Scientists and ocean advocates stepped up warnings this week of potential dangers from chemical dispersants, as oil giant BP released unprecedented amounts of a classified and toxic chemical to thin the Gulf of Mexico oil slick before it reaches shore.
"Unfortunate recent events in the Gulf Coast have once again brought to the forefront issues pertaining to the impacts of dispersants and dispersed oil," Carys Mitchelmore, a researcher at the University of Maryland Center for Environmental Science, told the Senate Subcommittees on Oversight and Water and Wildlife.
"There's a potential for a toxic soup of unknown effects, which cannot be predicted even if the individual constituents are known."
Response teams have dumped about 436,000 gallons of a chemical dispersant, called Corexit, into the Gulf to battle the leak from BP's sunken Deepwater Horizon ruptured rig—more than has ever been used in the United States.
Some of that is being pumped 5,000 feet underwater at the site of the spill, a deepsea technique that has never been tried.
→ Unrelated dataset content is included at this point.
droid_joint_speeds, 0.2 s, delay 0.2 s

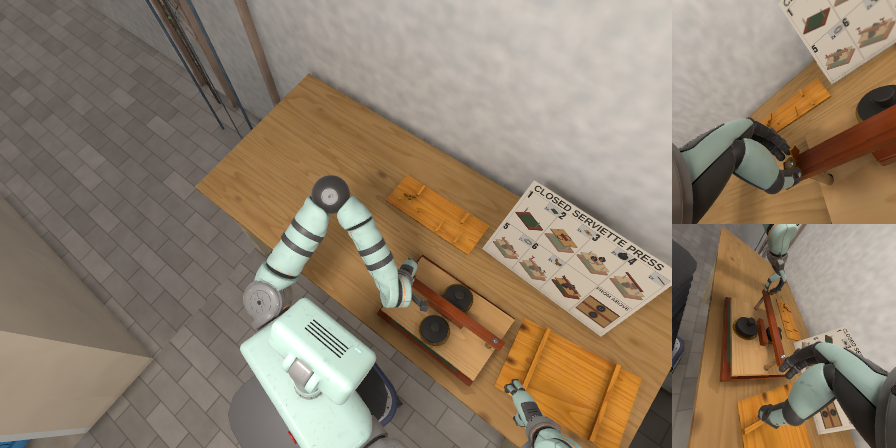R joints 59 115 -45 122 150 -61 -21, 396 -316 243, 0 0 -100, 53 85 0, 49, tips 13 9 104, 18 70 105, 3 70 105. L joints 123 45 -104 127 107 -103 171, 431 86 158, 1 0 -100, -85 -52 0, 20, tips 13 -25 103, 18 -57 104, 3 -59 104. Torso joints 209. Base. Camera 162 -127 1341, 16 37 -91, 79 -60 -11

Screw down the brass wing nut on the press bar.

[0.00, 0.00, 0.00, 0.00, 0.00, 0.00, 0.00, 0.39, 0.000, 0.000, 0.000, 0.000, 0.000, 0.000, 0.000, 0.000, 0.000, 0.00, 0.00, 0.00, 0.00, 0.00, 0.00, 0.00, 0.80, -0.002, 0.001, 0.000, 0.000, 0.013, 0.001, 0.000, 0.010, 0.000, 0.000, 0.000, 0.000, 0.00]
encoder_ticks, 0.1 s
The exact ingredients of chemical dispersants are protected as trade secrets and are unknown.
"Putting this right on the seabed, it's unknown what the consequences will be," said Mitchelmore.
The dispersant, a detergent-like brew of solvents, surfactants and other compounds, breaks down oil into tiny particles that scatter into the sea to prevent crude from washing ashore and wiping out wildlife.
Some analysts describe the chemical stew as a a slow and silent killer, however, quietly altering the balance of food webs, contaminating species and damaging the overall health of the oceans.
John Everett, president of Ocean Associates Inc., a Virginia-based oceans and fisheries consulting firm, said the dispersant could cause more harm than the calamitous spill itself, which is gushing oil at a pace of 210,000 gallons a day and has now exceeded the four-million gallon mark.
"The oil damage will eventually heal. Better procedures will be employed and this oil will be recycled and assimilated," Everett told Congress.
"The flow of chemical materials into our waters is another matter. There are too many insidious contaminants entering our estuaries, causing genetic harm and poisoning our Earth, turtles and seafood."
The harmful chemicals, he said, creep into the food supply and "directly impact us as well."
Soon after the April 20 oil rig blast, U.S. Environmental Protection Agency (EPA) and the U.S. Coast Guard gave BP the greenlight to spray the dispersant on the water's surface and to test it almost a mile under the sea. The chemical was pre-approved for use in the National Contingency Plan (NCP) Product Schedule.
EPA declares that it has "not given authorization for the full scale use of dispersants underwater beyond initial tests to determine its effectiveness." But that could soon change.
EPA Administrator Lisa Jackson told reporters on Wednesday that so far 28,709 gallons of dispersants had been discharged in the seabed for testing purposes. Jackson said the agency is now waiting on results to determine the chemical's effectiveness in decomposing crude at those depths. Two earlier attempts to test the site failed, she said.
"The effect of underwater dispersant still is unknown," Jackson added.
Working with EPA, National Oceanic and Atmospheric Administration (NOAA) said it was examining water samples on the seafloor near the leak.
On the sea surface, the results of EPA's most recent water samples, gathered from April 30 to May 5, showed that "water quality does not pose increased risk to aquatic life."
Speaking to the subcommittees this week, Jim Jones, deputy assistant administrator for the EPA's Office of Chemical Safety and Pollution Prevention, conceded that the dispersant being deployed "has toxicity associated with it" and that "damage has been done."
He called the tests an "environmental trade-off" between long-term harm to offshore wildlife and fragile lands if the spill were to wash ashore, and potential shorter-term damage to some sea life.
Mitchelmore, said the trade-off is simply the "protection of one habitat...at the cost of another."
"In this case, the protection of shoreline species at the expense of organisms residing in the water column and potentially also those at the seabed," she added.
In regard to Corexit, Mitchelmore said, "limited prior toxicological information exists to fully assess risks to exposed organisms."
But both oil and oil spill dispersants are known to cause a variety of health effects in animals, she added, "including death and a variety of sublethal impacts including reduced growth, reproduction, cardiac dysfunction, immune system suppression, carcinogenic, mutagenic and teratogenic effects and alterations in behavior."
Jackson said that Corexit is at most one-tenth "as toxic as oil."
Fishing advocacy groups, meanwhile, such as the eight-state Southern Shrimp Alliance (SSA), are fearful of long-lasting effects of a chemical that could eat away at their livelihoods.
"SSA welcomes testing sediments in the water column as a good first step, but fear the 'act now, check later' approach being taken with dispersants," said John Williams, the group's executive director. "These chemicals relocate the oil from the shores to the water column where it will be spread by currents to vital reproductive grounds throughout the western Gulf of Mexico."